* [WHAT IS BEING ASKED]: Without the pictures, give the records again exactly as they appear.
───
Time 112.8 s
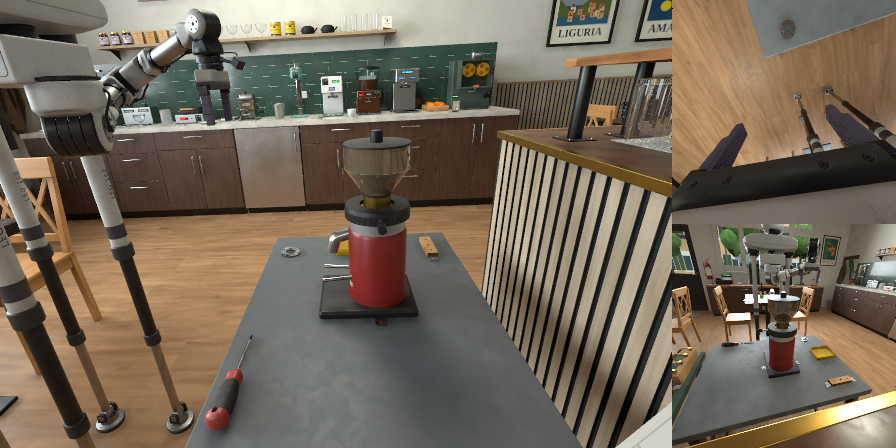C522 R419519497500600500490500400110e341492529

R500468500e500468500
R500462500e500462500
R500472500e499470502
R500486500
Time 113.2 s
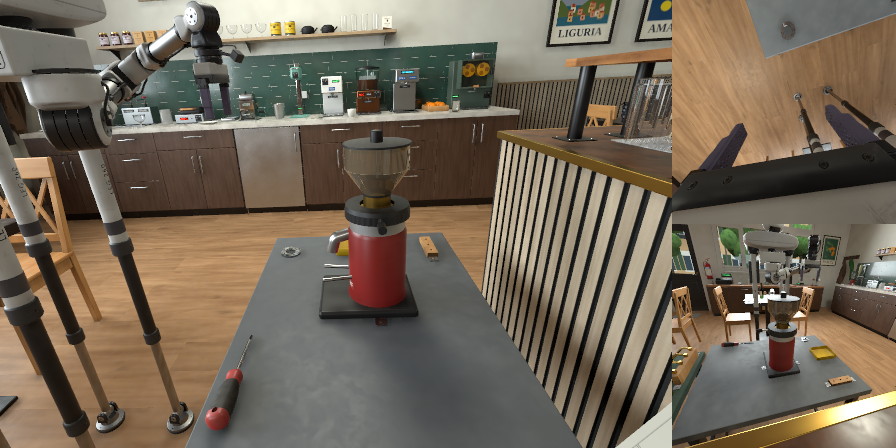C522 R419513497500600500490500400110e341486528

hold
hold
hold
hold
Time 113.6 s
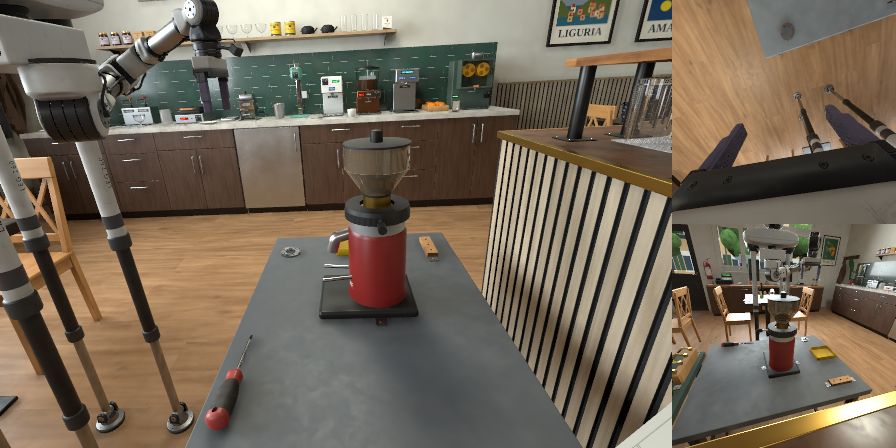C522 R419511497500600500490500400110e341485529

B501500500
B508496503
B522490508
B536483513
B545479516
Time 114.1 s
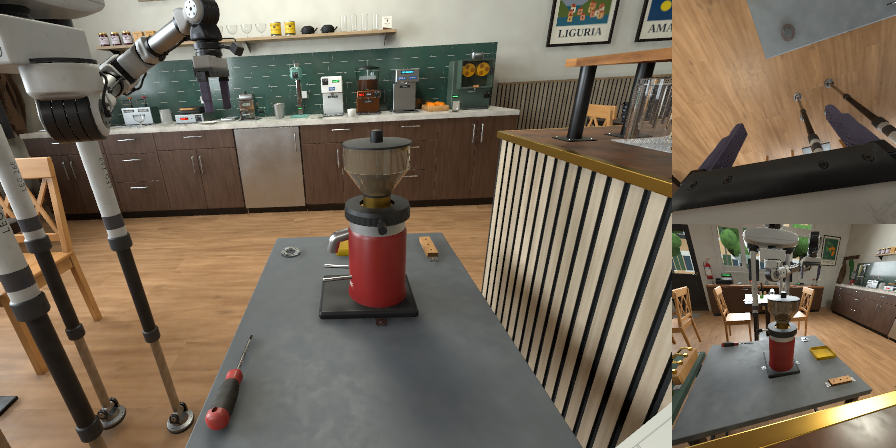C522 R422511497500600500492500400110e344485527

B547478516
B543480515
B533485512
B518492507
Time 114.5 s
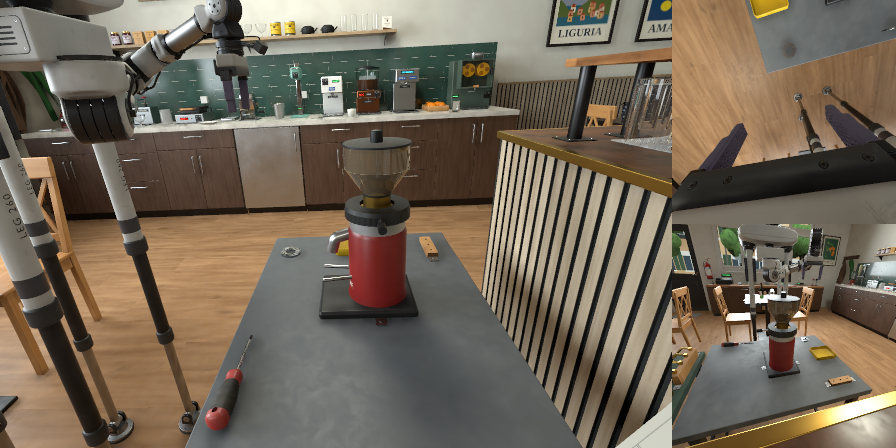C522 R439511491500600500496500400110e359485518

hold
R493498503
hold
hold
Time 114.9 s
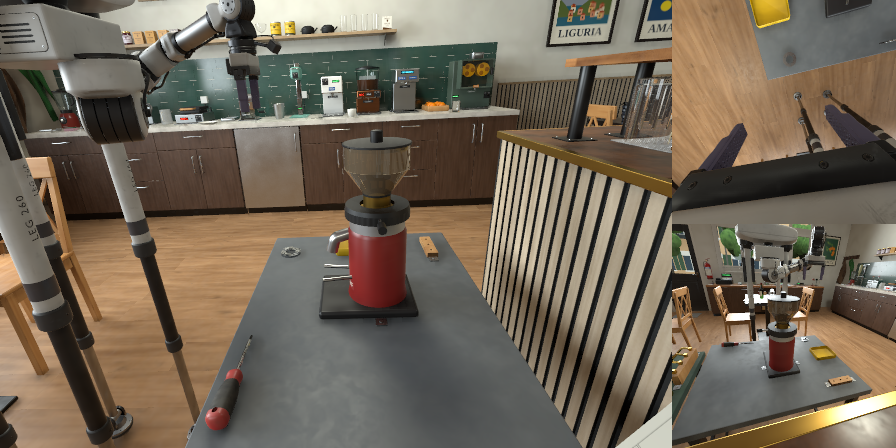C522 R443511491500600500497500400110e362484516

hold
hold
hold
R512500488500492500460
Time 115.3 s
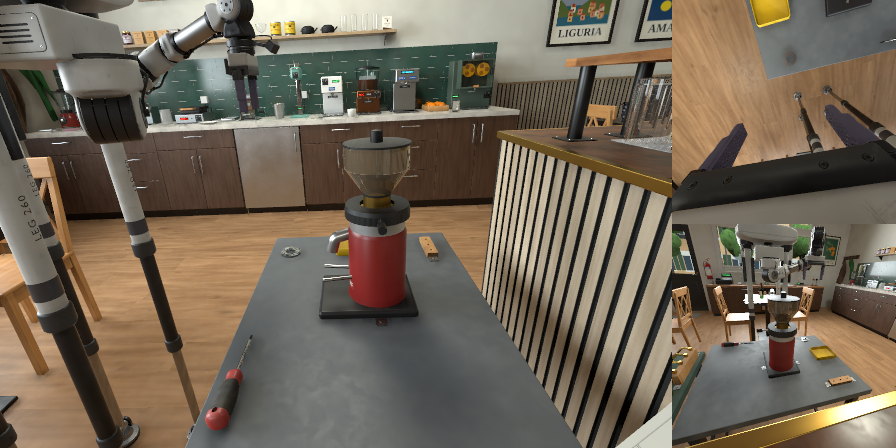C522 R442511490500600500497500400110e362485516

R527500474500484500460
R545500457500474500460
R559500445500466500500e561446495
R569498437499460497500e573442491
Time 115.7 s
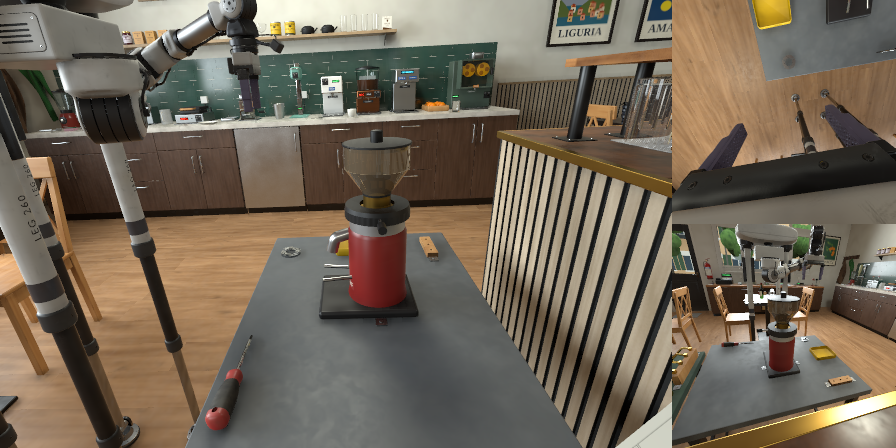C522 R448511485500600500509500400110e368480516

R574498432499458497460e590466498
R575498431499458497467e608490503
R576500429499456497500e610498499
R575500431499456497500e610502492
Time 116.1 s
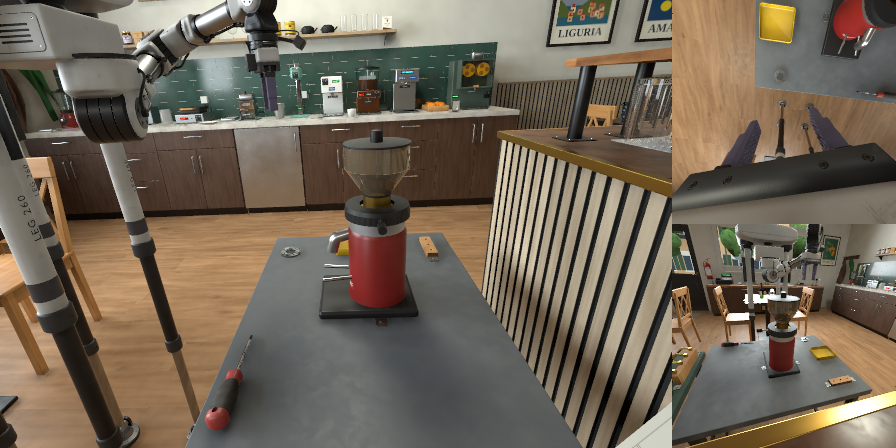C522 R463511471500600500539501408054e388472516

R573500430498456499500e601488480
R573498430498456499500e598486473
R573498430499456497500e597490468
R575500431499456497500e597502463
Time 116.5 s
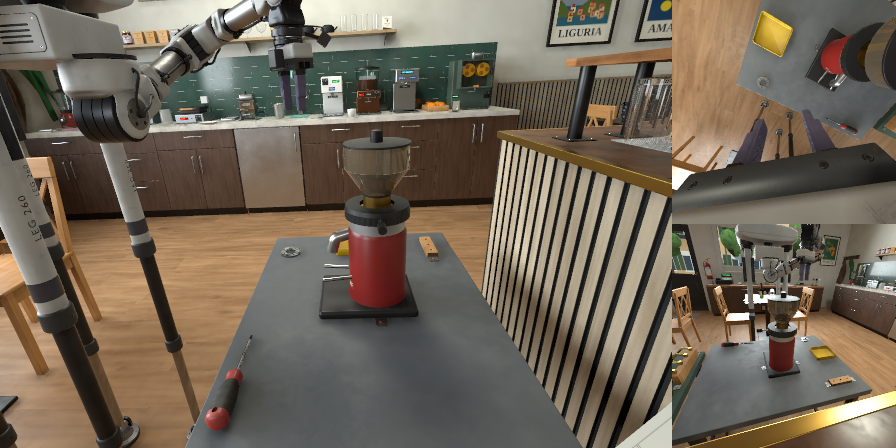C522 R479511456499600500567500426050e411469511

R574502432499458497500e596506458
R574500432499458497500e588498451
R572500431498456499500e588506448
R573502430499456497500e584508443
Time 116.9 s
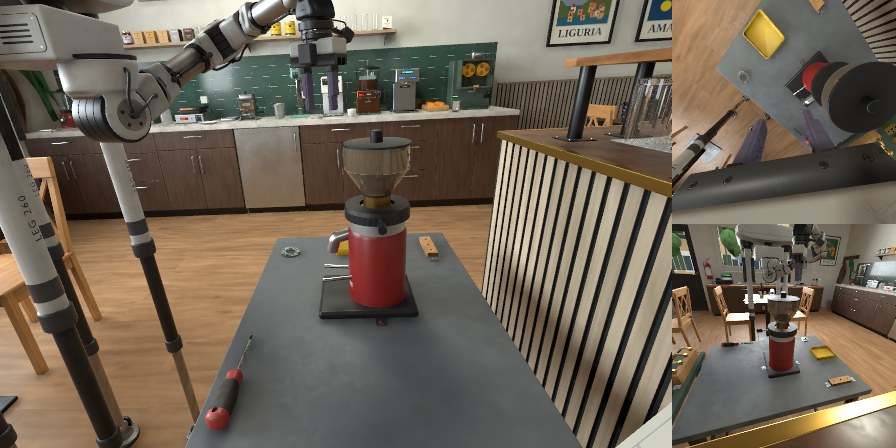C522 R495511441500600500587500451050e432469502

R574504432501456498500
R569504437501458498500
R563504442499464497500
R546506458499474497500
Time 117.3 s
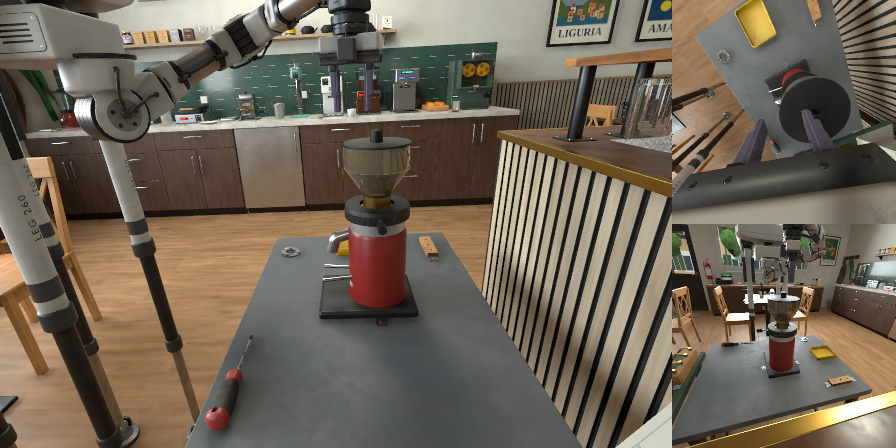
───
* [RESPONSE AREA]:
Time 112.8 s
C522 R419519497500600500490500400110e341492529

R500468500e500468500
R500462500e500462500
R500472500e499470502
R500486500
Time 113.2 s
C522 R419513497500600500490500400110e341486528

hold
hold
hold
hold
Time 113.6 s
C522 R419511497500600500490500400110e341485529

B501500500
B508496503
B522490508
B536483513
B545479516
Time 114.1 s
C522 R422511497500600500492500400110e344485527

B547478516
B543480515
B533485512
B518492507
Time 114.5 s
C522 R439511491500600500496500400110e359485518

hold
R493498503
hold
hold
Time 114.9 s
C522 R443511491500600500497500400110e362484516

hold
hold
hold
R512500488500492500460
Time 115.3 s
C522 R442511490500600500497500400110e362485516

R527500474500484500460
R545500457500474500460
R559500445500466500500e561446495
R569498437499460497500e573442491
Time 115.7 s
C522 R448511485500600500509500400110e368480516

R574498432499458497460e590466498
R575498431499458497467e608490503
R576500429499456497500e610498499
R575500431499456497500e610502492
Time 116.1 s
C522 R463511471500600500539501408054e388472516

R573500430498456499500e601488480
R573498430498456499500e598486473
R573498430499456497500e597490468
R575500431499456497500e597502463
Time 116.5 s
C522 R479511456499600500567500426050e411469511

R574502432499458497500e596506458
R574500432499458497500e588498451
R572500431498456499500e588506448
R573502430499456497500e584508443
Time 116.9 s
C522 R495511441500600500587500451050e432469502

R574504432501456498500
R569504437501458498500
R563504442499464497500
R546506458499474497500
Time 117.3 s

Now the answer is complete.